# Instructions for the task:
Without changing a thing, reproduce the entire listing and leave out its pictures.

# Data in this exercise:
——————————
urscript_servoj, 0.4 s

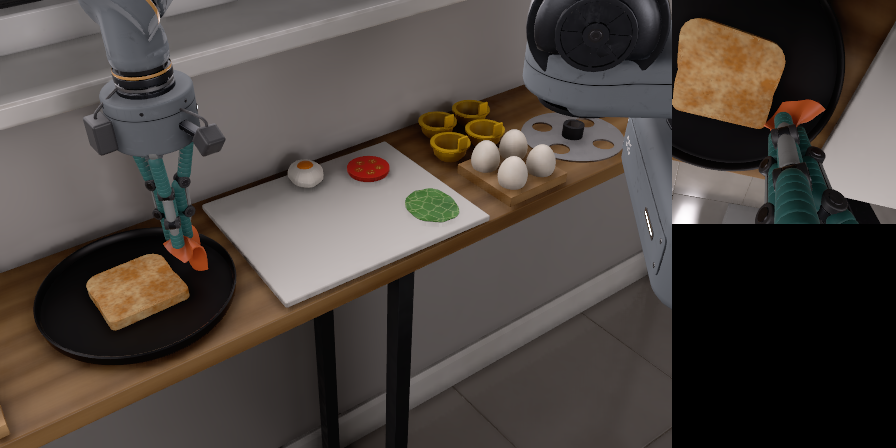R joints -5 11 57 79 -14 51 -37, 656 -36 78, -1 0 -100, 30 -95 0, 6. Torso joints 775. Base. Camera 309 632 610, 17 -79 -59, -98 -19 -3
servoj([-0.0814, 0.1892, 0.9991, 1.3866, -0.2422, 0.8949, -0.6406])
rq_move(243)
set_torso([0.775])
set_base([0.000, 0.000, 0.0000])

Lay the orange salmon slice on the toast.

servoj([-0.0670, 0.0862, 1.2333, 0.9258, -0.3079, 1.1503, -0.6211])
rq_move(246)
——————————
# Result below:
urscript_servoj, 0.4 s

R joints -5 11 57 79 -14 51 -37, 656 -36 78, -1 0 -100, 30 -95 0, 6. Torso joints 775. Base. Camera 309 632 610, 17 -79 -59, -98 -19 -3
servoj([-0.0814, 0.1892, 0.9991, 1.3866, -0.2422, 0.8949, -0.6406])
rq_move(243)
set_torso([0.775])
set_base([0.000, 0.000, 0.0000])

Lay the orange salmon slice on the toast.

servoj([-0.0670, 0.0862, 1.2333, 0.9258, -0.3079, 1.1503, -0.6211])
rq_move(246)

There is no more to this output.